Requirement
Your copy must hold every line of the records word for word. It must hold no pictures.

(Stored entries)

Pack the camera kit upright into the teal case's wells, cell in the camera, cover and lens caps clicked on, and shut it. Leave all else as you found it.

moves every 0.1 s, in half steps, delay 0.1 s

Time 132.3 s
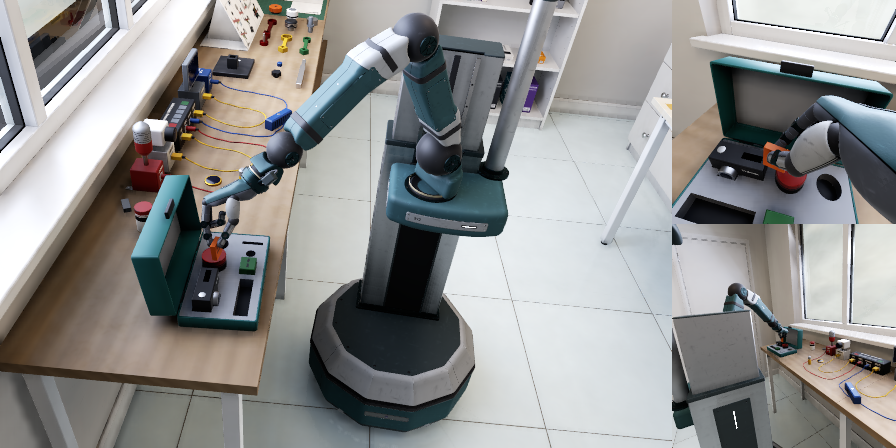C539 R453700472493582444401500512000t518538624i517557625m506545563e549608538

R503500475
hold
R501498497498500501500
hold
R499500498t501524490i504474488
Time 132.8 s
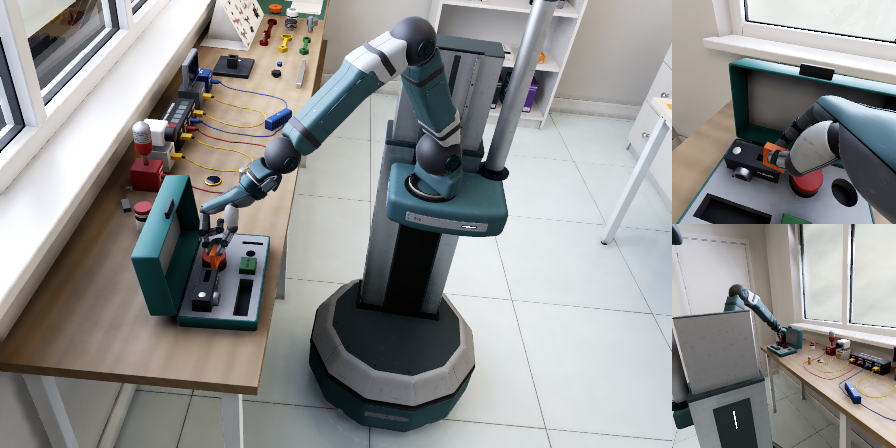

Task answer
Pack the camera kit upright into the teal case's wells, cell in the camera, cover and lens caps clicked on, and shut it. Leave all else as you found it.

moves every 0.1 s, in half steps, delay 0.1 s

Time 132.3 s
C539 R453700472493582444401500512000t518538624i517557625m506545563e549608538

R503500475
hold
R501498497498500501500
hold
R499500498t501524490i504474488
Time 132.8 s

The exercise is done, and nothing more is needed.